I love the fact that JSoup doesn't use XML! While AntiSamy's XML-based configuration files work perfectly well, it feels a bit anachronistic in 2024. JSoup's answer to this is to provide a "builder pattern" that exposes a fluent API for defining an allowlist of tags, attributes, and protocols that can appear in the source document.
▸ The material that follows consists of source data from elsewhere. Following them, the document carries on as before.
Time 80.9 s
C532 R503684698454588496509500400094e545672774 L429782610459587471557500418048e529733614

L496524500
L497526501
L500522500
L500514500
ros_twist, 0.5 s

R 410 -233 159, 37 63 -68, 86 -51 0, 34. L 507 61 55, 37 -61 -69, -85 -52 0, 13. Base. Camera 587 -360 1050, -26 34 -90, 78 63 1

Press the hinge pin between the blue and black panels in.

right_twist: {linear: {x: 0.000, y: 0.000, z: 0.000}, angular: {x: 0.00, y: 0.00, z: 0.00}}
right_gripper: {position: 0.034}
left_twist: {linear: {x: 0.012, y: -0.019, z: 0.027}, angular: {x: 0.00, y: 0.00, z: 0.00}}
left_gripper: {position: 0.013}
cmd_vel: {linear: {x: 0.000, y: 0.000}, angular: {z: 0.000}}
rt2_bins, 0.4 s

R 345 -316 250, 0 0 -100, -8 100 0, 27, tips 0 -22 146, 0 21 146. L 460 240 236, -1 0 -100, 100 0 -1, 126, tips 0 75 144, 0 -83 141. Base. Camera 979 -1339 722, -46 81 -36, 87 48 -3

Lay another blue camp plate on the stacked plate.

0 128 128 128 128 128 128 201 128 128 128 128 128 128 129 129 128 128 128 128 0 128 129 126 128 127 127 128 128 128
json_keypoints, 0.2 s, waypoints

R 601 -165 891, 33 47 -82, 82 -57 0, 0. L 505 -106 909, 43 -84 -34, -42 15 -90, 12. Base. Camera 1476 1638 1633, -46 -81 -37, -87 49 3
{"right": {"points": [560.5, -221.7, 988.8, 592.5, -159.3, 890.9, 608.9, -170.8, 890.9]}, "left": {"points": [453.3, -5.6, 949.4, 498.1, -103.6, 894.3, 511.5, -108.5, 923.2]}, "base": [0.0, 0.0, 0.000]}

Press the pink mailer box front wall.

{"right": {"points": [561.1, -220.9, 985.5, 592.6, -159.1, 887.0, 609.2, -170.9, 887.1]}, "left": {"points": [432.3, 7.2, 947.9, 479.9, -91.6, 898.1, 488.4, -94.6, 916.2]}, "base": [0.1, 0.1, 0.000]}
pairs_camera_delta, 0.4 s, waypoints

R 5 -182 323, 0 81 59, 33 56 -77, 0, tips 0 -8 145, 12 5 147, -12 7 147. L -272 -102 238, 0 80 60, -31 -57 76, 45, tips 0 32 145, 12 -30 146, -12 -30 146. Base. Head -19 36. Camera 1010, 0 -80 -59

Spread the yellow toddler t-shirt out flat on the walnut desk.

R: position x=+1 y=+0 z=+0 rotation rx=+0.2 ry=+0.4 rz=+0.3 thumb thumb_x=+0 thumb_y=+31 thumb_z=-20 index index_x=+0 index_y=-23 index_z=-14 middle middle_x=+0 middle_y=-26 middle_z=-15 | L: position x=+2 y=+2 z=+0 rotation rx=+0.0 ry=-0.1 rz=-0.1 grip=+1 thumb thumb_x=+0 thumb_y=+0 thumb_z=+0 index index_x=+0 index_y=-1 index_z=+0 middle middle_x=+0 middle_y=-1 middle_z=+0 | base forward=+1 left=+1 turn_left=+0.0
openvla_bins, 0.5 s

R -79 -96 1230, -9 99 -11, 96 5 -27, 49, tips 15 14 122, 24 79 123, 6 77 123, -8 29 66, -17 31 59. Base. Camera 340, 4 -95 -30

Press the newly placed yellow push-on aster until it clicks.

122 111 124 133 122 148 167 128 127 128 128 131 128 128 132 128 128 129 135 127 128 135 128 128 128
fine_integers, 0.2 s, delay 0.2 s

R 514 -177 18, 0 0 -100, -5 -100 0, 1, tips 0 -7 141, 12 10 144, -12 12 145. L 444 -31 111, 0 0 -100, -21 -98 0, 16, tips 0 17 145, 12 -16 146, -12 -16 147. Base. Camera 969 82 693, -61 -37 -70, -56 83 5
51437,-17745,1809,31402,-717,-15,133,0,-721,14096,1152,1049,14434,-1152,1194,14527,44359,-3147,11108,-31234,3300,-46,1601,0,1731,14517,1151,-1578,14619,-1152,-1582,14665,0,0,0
For example, if you only want to allow for simple text formatting, you could add just the Bold and Italic tags to the allowlist:
<cfscript>
safelist = create( "org.jsoup.safety.Safelist" )
.init()
.addTags([ "strong", "em" ])
;
</cfscript>
Of course, this would only work for a single-line of input text since paragraph tags will be stripped out. If you want to allow for multiple lines of content, you have to add things like Paragraph and List tags to the allowlist:
<cfscript>
safelist = create( "org.jsoup.safety.Safelist" )
.init()
.addTags([ "strong", "em" ])
.addTags([ "p", "ul", "ol", "li" ])
;
</cfscript>
You can also specify optional tag attributes, required tag attributes, and viable attribute protocols. To demonstrate this in more depth, let's define a file with an assortment of untrusted HTML content:
<p>
Hey, check out my <a href="javascript:void(0)">awesome site</a>!
</p>
<p>
It's <strong onclick="alert(1)" class="highlite">so <a>great</a>!</strong>
</p>
<p>
<malicious>This is fun, too</malicious>; you should <em>try it</em>.
</p>
<p>
Cheers, <a href="https://www.bennadel.com" target="_blank">Ben Nadel</a>
</p>
<script>
alert(1);
</script>
<pre class="language-js"><code class="so-cool">var x = prompt( "Get to the choppa!" );</code></pre>
Note that this untrusted HTML contains a javascript:
protocol, an onclick
attribute, a <malicious>
tag, and some unexpected class
attribute values. To remove these unwanted HTML constructs, we're going to:
- Define an instance of
Safelist
. - Add only the elements, attributes, and protocols that we want.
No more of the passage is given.